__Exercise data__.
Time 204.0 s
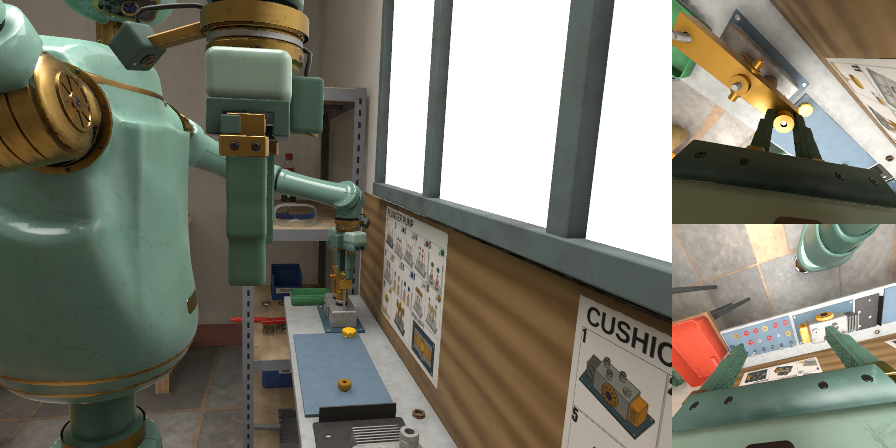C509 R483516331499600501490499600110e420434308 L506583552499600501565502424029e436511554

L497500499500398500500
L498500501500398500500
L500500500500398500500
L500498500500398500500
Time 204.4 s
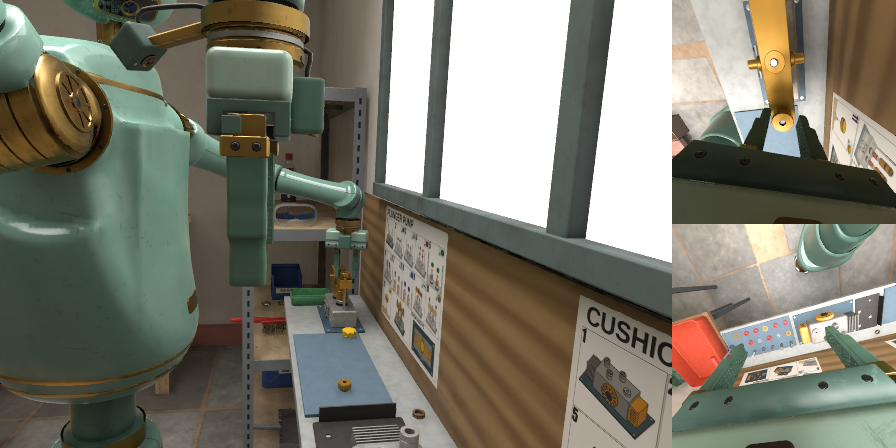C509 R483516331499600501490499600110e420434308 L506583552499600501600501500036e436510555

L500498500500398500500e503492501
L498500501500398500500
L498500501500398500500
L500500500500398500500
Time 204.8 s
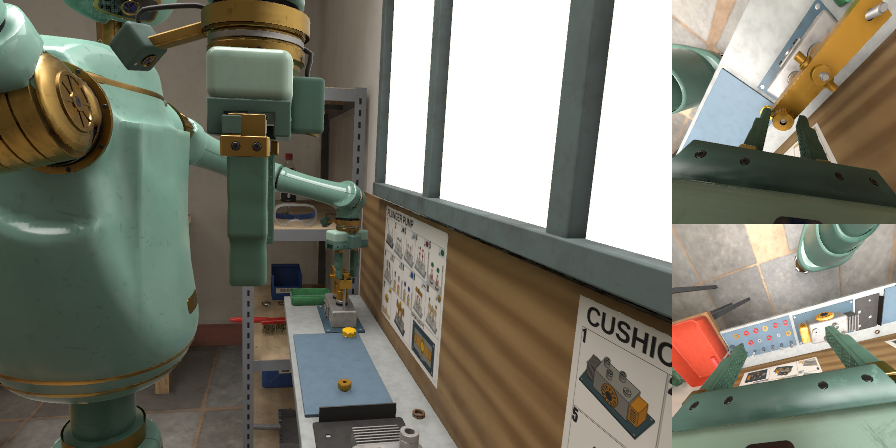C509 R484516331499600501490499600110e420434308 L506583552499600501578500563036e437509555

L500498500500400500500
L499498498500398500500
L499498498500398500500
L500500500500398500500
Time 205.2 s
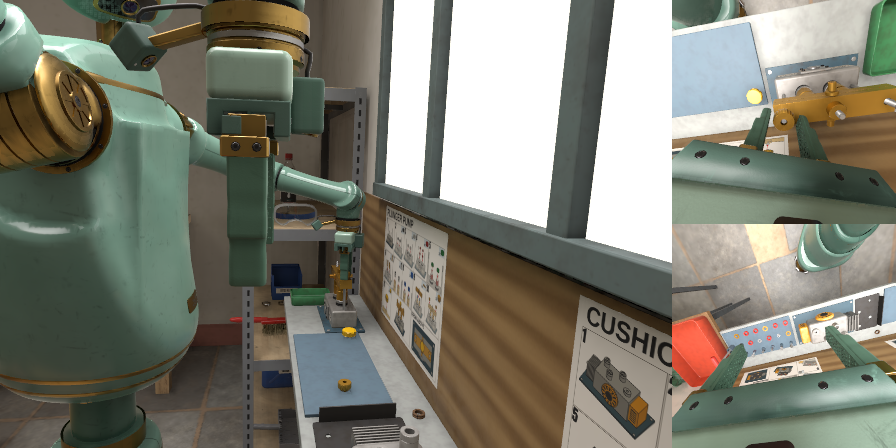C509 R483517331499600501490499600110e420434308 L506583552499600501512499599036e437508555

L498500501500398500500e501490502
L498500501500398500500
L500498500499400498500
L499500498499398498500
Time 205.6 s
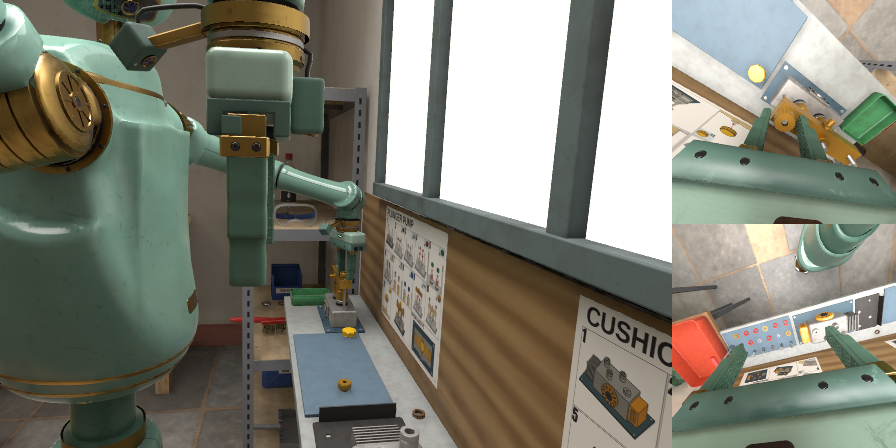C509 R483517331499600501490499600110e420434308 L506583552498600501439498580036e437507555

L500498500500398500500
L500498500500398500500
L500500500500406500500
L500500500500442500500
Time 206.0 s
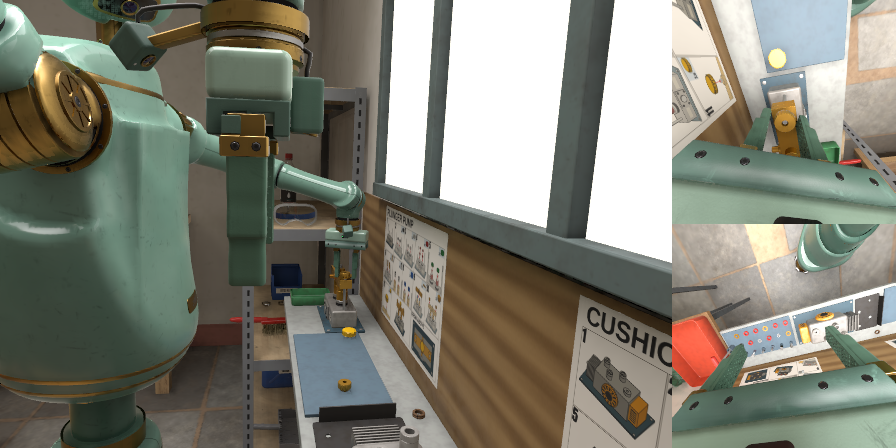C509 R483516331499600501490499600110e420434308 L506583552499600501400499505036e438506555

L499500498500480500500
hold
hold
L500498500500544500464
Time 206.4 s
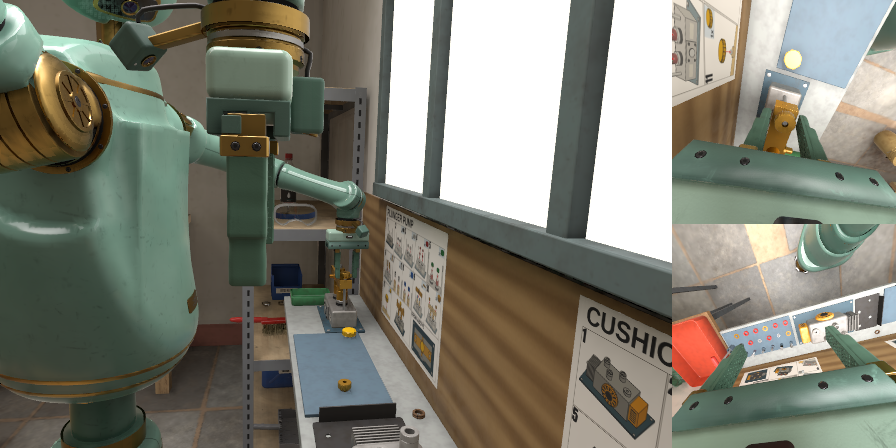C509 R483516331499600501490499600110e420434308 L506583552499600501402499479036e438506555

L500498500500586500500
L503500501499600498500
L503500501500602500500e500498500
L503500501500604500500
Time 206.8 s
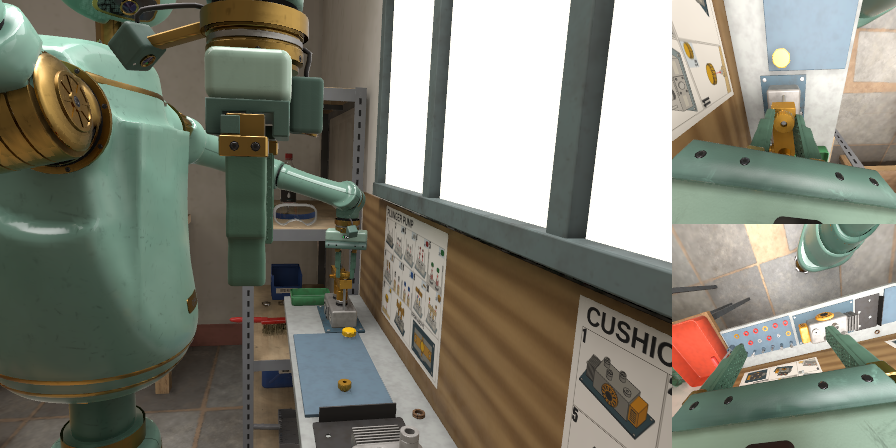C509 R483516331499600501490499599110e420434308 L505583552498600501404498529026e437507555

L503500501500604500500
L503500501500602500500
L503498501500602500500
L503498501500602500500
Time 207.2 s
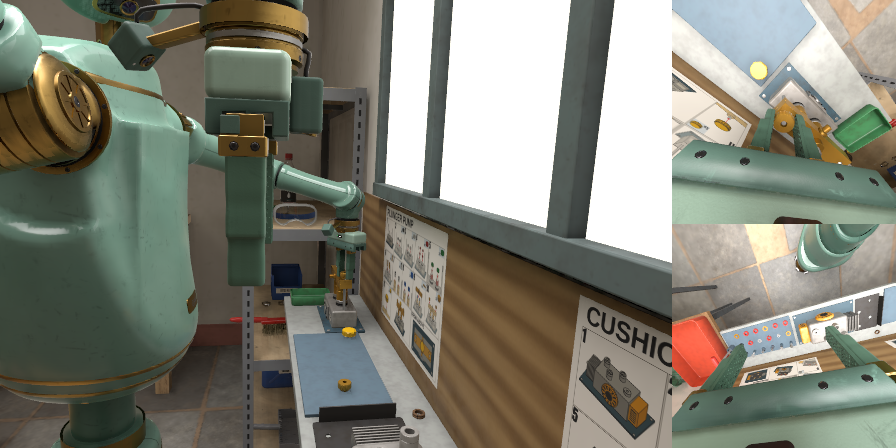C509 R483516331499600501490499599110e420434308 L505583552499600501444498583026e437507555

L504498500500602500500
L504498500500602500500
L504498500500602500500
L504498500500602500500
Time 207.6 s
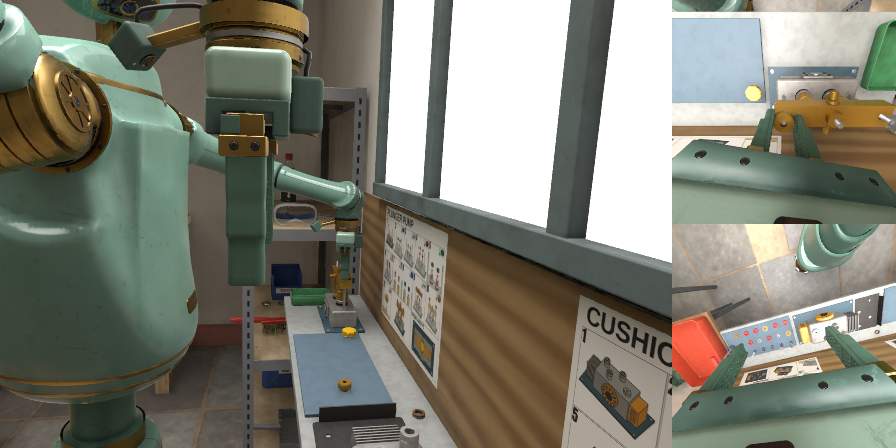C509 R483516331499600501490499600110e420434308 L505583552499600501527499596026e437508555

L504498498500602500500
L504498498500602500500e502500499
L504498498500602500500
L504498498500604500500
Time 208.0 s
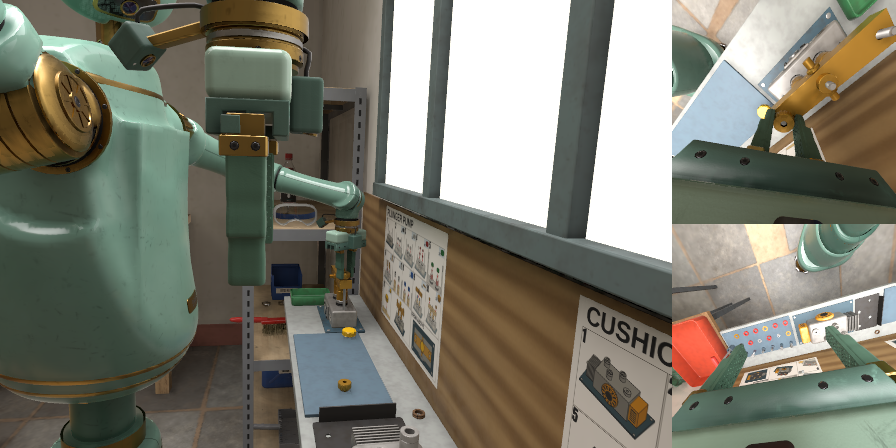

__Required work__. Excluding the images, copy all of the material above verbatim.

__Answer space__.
Time 204.0 s
C509 R483516331499600501490499600110e420434308 L506583552499600501565502424029e436511554

L497500499500398500500
L498500501500398500500
L500500500500398500500
L500498500500398500500
Time 204.4 s
C509 R483516331499600501490499600110e420434308 L506583552499600501600501500036e436510555

L500498500500398500500e503492501
L498500501500398500500
L498500501500398500500
L500500500500398500500
Time 204.8 s
C509 R484516331499600501490499600110e420434308 L506583552499600501578500563036e437509555

L500498500500400500500
L499498498500398500500
L499498498500398500500
L500500500500398500500
Time 205.2 s
C509 R483517331499600501490499600110e420434308 L506583552499600501512499599036e437508555

L498500501500398500500e501490502
L498500501500398500500
L500498500499400498500
L499500498499398498500
Time 205.6 s
C509 R483517331499600501490499600110e420434308 L506583552498600501439498580036e437507555

L500498500500398500500
L500498500500398500500
L500500500500406500500
L500500500500442500500
Time 206.0 s
C509 R483516331499600501490499600110e420434308 L506583552499600501400499505036e438506555

L499500498500480500500
hold
hold
L500498500500544500464
Time 206.4 s
C509 R483516331499600501490499600110e420434308 L506583552499600501402499479036e438506555

L500498500500586500500
L503500501499600498500
L503500501500602500500e500498500
L503500501500604500500
Time 206.8 s
C509 R483516331499600501490499599110e420434308 L505583552498600501404498529026e437507555

L503500501500604500500
L503500501500602500500
L503498501500602500500
L503498501500602500500
Time 207.2 s
C509 R483516331499600501490499599110e420434308 L505583552499600501444498583026e437507555

L504498500500602500500
L504498500500602500500
L504498500500602500500
L504498500500602500500
Time 207.6 s
C509 R483516331499600501490499600110e420434308 L505583552499600501527499596026e437508555

L504498498500602500500
L504498498500602500500e502500499
L504498498500602500500
L504498498500604500500
Time 208.0 s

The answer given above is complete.